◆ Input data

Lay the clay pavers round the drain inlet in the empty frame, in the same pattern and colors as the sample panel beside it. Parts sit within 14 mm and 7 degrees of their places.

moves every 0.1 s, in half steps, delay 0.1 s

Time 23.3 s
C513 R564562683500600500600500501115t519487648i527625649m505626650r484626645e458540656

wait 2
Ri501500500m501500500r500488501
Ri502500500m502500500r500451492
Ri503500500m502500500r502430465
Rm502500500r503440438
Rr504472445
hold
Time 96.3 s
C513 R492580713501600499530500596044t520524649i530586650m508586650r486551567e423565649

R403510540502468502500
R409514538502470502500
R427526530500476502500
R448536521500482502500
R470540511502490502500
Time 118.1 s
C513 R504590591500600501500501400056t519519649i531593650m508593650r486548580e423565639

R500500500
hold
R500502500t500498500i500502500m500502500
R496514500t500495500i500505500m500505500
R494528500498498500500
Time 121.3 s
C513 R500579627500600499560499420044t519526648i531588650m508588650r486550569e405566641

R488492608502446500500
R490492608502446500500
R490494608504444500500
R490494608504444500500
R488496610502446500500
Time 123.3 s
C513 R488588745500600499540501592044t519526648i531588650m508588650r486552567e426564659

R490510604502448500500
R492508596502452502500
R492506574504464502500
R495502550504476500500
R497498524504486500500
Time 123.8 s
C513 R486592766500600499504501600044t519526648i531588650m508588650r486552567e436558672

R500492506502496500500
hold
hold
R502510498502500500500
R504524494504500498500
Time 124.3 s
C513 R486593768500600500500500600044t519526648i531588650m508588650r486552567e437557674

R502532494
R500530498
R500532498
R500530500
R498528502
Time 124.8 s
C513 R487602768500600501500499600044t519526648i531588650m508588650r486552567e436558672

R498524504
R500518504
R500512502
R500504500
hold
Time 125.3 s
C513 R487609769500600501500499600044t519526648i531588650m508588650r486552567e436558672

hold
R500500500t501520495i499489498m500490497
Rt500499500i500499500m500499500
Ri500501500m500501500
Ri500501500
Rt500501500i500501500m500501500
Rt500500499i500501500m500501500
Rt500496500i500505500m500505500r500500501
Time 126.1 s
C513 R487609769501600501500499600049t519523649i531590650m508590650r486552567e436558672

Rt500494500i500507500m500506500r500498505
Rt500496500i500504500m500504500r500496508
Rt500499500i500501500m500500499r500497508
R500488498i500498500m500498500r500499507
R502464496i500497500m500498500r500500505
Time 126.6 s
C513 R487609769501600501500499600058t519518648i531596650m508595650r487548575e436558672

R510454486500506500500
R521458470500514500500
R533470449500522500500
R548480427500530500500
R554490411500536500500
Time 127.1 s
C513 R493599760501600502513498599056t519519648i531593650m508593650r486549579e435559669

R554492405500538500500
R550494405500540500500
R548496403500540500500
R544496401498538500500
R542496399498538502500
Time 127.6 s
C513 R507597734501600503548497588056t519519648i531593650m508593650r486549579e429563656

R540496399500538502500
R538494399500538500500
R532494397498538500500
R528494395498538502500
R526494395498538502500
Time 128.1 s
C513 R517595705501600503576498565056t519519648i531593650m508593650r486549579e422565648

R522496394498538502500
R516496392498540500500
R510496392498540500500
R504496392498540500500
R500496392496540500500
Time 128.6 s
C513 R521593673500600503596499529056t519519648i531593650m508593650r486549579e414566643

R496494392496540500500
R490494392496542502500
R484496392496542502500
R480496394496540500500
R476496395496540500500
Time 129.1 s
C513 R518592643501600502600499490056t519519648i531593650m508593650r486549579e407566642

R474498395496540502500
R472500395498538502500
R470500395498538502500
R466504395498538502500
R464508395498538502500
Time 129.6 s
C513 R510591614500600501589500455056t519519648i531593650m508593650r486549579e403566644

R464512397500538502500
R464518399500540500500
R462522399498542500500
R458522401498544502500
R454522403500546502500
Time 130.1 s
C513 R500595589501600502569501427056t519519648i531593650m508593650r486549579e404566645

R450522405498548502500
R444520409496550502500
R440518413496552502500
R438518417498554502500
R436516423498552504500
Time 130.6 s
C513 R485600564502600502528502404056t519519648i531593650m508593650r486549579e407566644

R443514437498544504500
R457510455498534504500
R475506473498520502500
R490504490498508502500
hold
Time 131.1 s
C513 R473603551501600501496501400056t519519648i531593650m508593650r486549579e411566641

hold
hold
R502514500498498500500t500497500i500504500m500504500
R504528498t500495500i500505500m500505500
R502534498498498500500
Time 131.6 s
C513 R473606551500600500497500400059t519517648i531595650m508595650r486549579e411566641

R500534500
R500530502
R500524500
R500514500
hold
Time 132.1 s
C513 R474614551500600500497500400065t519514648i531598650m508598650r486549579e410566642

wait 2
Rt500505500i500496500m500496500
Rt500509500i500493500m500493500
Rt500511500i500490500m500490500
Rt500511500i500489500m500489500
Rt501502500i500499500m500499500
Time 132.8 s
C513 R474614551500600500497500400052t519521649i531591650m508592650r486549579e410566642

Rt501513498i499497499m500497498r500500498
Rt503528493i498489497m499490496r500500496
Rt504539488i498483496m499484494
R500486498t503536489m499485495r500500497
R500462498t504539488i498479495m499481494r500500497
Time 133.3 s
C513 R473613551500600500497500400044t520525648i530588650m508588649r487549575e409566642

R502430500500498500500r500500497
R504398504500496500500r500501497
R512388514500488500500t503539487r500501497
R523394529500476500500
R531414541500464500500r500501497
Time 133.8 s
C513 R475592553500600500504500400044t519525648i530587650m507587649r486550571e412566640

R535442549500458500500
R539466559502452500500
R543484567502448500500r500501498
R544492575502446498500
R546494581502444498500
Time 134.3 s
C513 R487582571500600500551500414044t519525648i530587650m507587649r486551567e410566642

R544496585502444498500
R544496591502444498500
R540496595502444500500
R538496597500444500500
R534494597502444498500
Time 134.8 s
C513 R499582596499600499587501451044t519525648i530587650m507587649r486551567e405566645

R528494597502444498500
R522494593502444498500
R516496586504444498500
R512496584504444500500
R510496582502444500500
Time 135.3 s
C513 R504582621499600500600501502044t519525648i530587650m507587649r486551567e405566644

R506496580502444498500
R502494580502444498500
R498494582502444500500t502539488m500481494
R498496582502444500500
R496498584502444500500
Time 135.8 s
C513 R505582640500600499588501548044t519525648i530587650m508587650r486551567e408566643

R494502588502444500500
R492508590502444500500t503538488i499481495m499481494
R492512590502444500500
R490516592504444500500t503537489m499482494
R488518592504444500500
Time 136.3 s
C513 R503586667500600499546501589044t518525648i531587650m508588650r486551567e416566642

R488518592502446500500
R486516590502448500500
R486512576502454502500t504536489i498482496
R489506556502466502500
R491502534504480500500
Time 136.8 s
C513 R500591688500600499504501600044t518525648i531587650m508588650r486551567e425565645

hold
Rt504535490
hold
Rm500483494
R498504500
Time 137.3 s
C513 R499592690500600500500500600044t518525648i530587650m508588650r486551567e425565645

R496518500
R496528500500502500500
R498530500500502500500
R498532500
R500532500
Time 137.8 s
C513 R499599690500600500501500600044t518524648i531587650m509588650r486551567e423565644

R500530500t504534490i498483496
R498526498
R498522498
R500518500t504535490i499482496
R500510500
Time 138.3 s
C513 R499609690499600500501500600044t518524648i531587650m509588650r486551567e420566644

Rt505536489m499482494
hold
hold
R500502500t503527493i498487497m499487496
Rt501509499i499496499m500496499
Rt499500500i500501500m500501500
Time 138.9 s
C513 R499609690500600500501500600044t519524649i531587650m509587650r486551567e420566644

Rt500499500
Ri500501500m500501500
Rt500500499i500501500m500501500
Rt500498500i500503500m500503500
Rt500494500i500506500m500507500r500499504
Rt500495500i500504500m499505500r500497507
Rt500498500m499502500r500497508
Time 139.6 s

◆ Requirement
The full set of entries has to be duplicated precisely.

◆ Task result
Lay the clay pavers round the drain inlet in the empty frame, in the same pattern and colors as the sample panel beside it. Parts sit within 14 mm and 7 degrees of their places.

moves every 0.1 s, in half steps, delay 0.1 s

Time 23.3 s
C513 R564562683500600500600500501115t519487648i527625649m505626650r484626645e458540656

wait 2
Ri501500500m501500500r500488501
Ri502500500m502500500r500451492
Ri503500500m502500500r502430465
Rm502500500r503440438
Rr504472445
hold
Time 96.3 s
C513 R492580713501600499530500596044t520524649i530586650m508586650r486551567e423565649

R403510540502468502500
R409514538502470502500
R427526530500476502500
R448536521500482502500
R470540511502490502500
Time 118.1 s
C513 R504590591500600501500501400056t519519649i531593650m508593650r486548580e423565639

R500500500
hold
R500502500t500498500i500502500m500502500
R496514500t500495500i500505500m500505500
R494528500498498500500
Time 121.3 s
C513 R500579627500600499560499420044t519526648i531588650m508588650r486550569e405566641

R488492608502446500500
R490492608502446500500
R490494608504444500500
R490494608504444500500
R488496610502446500500
Time 123.3 s
C513 R488588745500600499540501592044t519526648i531588650m508588650r486552567e426564659

R490510604502448500500
R492508596502452502500
R492506574504464502500
R495502550504476500500
R497498524504486500500
Time 123.8 s
C513 R486592766500600499504501600044t519526648i531588650m508588650r486552567e436558672

R500492506502496500500
hold
hold
R502510498502500500500
R504524494504500498500
Time 124.3 s
C513 R486593768500600500500500600044t519526648i531588650m508588650r486552567e437557674

R502532494
R500530498
R500532498
R500530500
R498528502
Time 124.8 s
C513 R487602768500600501500499600044t519526648i531588650m508588650r486552567e436558672

R498524504
R500518504
R500512502
R500504500
hold
Time 125.3 s
C513 R487609769500600501500499600044t519526648i531588650m508588650r486552567e436558672

hold
R500500500t501520495i499489498m500490497
Rt500499500i500499500m500499500
Ri500501500m500501500
Ri500501500
Rt500501500i500501500m500501500
Rt500500499i500501500m500501500
Rt500496500i500505500m500505500r500500501
Time 126.1 s
C513 R487609769501600501500499600049t519523649i531590650m508590650r486552567e436558672

Rt500494500i500507500m500506500r500498505
Rt500496500i500504500m500504500r500496508
Rt500499500i500501500m500500499r500497508
R500488498i500498500m500498500r500499507
R502464496i500497500m500498500r500500505
Time 126.6 s
C513 R487609769501600501500499600058t519518648i531596650m508595650r487548575e436558672

R510454486500506500500
R521458470500514500500
R533470449500522500500
R548480427500530500500
R554490411500536500500
Time 127.1 s
C513 R493599760501600502513498599056t519519648i531593650m508593650r486549579e435559669

R554492405500538500500
R550494405500540500500
R548496403500540500500
R544496401498538500500
R542496399498538502500
Time 127.6 s
C513 R507597734501600503548497588056t519519648i531593650m508593650r486549579e429563656

R540496399500538502500
R538494399500538500500
R532494397498538500500
R528494395498538502500
R526494395498538502500
Time 128.1 s
C513 R517595705501600503576498565056t519519648i531593650m508593650r486549579e422565648

R522496394498538502500
R516496392498540500500
R510496392498540500500
R504496392498540500500
R500496392496540500500
Time 128.6 s
C513 R521593673500600503596499529056t519519648i531593650m508593650r486549579e414566643

R496494392496540500500
R490494392496542502500
R484496392496542502500
R480496394496540500500
R476496395496540500500
Time 129.1 s
C513 R518592643501600502600499490056t519519648i531593650m508593650r486549579e407566642

R474498395496540502500
R472500395498538502500
R470500395498538502500
R466504395498538502500
R464508395498538502500
Time 129.6 s
C513 R510591614500600501589500455056t519519648i531593650m508593650r486549579e403566644

R464512397500538502500
R464518399500540500500
R462522399498542500500
R458522401498544502500
R454522403500546502500
Time 130.1 s
C513 R500595589501600502569501427056t519519648i531593650m508593650r486549579e404566645

R450522405498548502500
R444520409496550502500
R440518413496552502500
R438518417498554502500
R436516423498552504500
Time 130.6 s
C513 R485600564502600502528502404056t519519648i531593650m508593650r486549579e407566644

R443514437498544504500
R457510455498534504500
R475506473498520502500
R490504490498508502500
hold
Time 131.1 s
C513 R473603551501600501496501400056t519519648i531593650m508593650r486549579e411566641

hold
hold
R502514500498498500500t500497500i500504500m500504500
R504528498t500495500i500505500m500505500
R502534498498498500500
Time 131.6 s
C513 R473606551500600500497500400059t519517648i531595650m508595650r486549579e411566641

R500534500
R500530502
R500524500
R500514500
hold
Time 132.1 s
C513 R474614551500600500497500400065t519514648i531598650m508598650r486549579e410566642

wait 2
Rt500505500i500496500m500496500
Rt500509500i500493500m500493500
Rt500511500i500490500m500490500
Rt500511500i500489500m500489500
Rt501502500i500499500m500499500
Time 132.8 s
C513 R474614551500600500497500400052t519521649i531591650m508592650r486549579e410566642

Rt501513498i499497499m500497498r500500498
Rt503528493i498489497m499490496r500500496
Rt504539488i498483496m499484494
R500486498t503536489m499485495r500500497
R500462498t504539488i498479495m499481494r500500497
Time 133.3 s
C513 R473613551500600500497500400044t520525648i530588650m508588649r487549575e409566642

R502430500500498500500r500500497
R504398504500496500500r500501497
R512388514500488500500t503539487r500501497
R523394529500476500500
R531414541500464500500r500501497
Time 133.8 s
C513 R475592553500600500504500400044t519525648i530587650m507587649r486550571e412566640

R535442549500458500500
R539466559502452500500
R543484567502448500500r500501498
R544492575502446498500
R546494581502444498500
Time 134.3 s
C513 R487582571500600500551500414044t519525648i530587650m507587649r486551567e410566642

R544496585502444498500
R544496591502444498500
R540496595502444500500
R538496597500444500500
R534494597502444498500
Time 134.8 s
C513 R499582596499600499587501451044t519525648i530587650m507587649r486551567e405566645

R528494597502444498500
R522494593502444498500
R516496586504444498500
R512496584504444500500
R510496582502444500500
Time 135.3 s
C513 R504582621499600500600501502044t519525648i530587650m507587649r486551567e405566644

R506496580502444498500
R502494580502444498500
R498494582502444500500t502539488m500481494
R498496582502444500500
R496498584502444500500
Time 135.8 s
C513 R505582640500600499588501548044t519525648i530587650m508587650r486551567e408566643

R494502588502444500500
R492508590502444500500t503538488i499481495m499481494
R492512590502444500500
R490516592504444500500t503537489m499482494
R488518592504444500500
Time 136.3 s
C513 R503586667500600499546501589044t518525648i531587650m508588650r486551567e416566642

R488518592502446500500
R486516590502448500500
R486512576502454502500t504536489i498482496
R489506556502466502500
R491502534504480500500
Time 136.8 s
C513 R500591688500600499504501600044t518525648i531587650m508588650r486551567e425565645

hold
Rt504535490
hold
Rm500483494
R498504500
Time 137.3 s
C513 R499592690500600500500500600044t518525648i530587650m508588650r486551567e425565645

R496518500
R496528500500502500500
R498530500500502500500
R498532500
R500532500
Time 137.8 s
C513 R499599690500600500501500600044t518524648i531587650m509588650r486551567e423565644

R500530500t504534490i498483496
R498526498
R498522498
R500518500t504535490i499482496
R500510500
Time 138.3 s
C513 R499609690499600500501500600044t518524648i531587650m509588650r486551567e420566644

Rt505536489m499482494
hold
hold
R500502500t503527493i498487497m499487496
Rt501509499i499496499m500496499
Rt499500500i500501500m500501500
Time 138.9 s
C513 R499609690500600500501500600044t519524649i531587650m509587650r486551567e420566644

Rt500499500
Ri500501500m500501500
Rt500500499i500501500m500501500
Rt500498500i500503500m500503500
Rt500494500i500506500m500507500r500499504
Rt500495500i500504500m499505500r500497507
Rt500498500m499502500r500497508
Time 139.6 s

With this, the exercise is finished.